Dao-AILab / flash-attention

Fast and memory-efficient exact attention
BSD 3-Clause "New" or "Revised" License
14.36k stars 1.34k forks source link

Turing architecture support #542

Open SimJeg opened 1 year ago

SimJeg commented 1 year ago

Hello, just reopening this issue as I would love to use FA2 on T4 GPUs ^^

tridao commented 1 year ago

I haven't had much bandwidth to work on Turing.

SimJeg commented 1 year ago

@tridao for more context, I recently published a post on the current Kaggle LLM science exam competition (here) showing that it's possible to run a 70B model on a single T4 GPU. However I am still limited because of vRAM OOM when using long context. There is already a code for Llama2 + HF (here) but it requires FA2 and thus does not work on T4 GPUs.
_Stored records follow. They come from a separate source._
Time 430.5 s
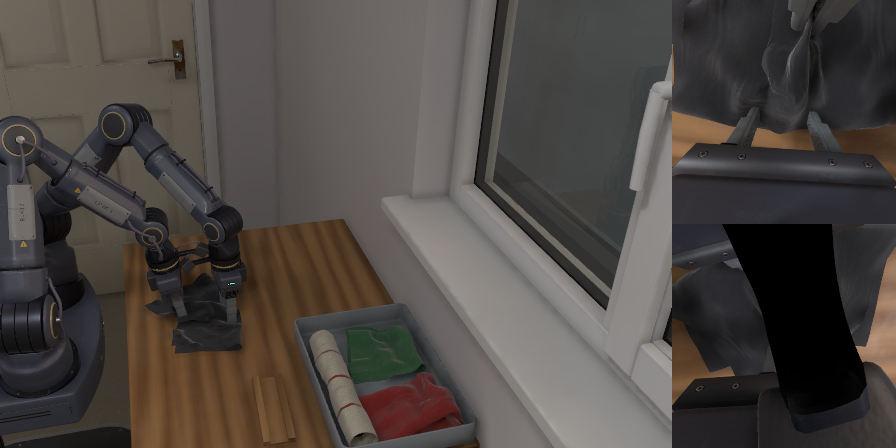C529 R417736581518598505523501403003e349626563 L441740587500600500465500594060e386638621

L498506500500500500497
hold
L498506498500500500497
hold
david-macleod commented 1 year ago

@tridao I could take a look at implementing this as also keen for T4 support, any obvious caveats that spring to mind?

jfpuget commented 1 year ago

I concur with SimJeg, enabling FA2 for Turing would yield a massive exposure to Kaggle community.

tridao commented 1 year ago

I see. I'll try to find some time this weekend for this. Is the usage on T4 just inference (forward pass only)?

jfpuget commented 1 year ago

Awesome. Yes, just inference in that competition.

sumanthnallamotu commented 9 months ago

Hi, has there been any update on this?

tridao commented 9 months ago

Hi, has there been any update on this?

No I haven't had much time

suicao commented 7 months ago

I concur with SimJeg, enabling FA2 for Turing would yield a massive exposure to Kaggle community.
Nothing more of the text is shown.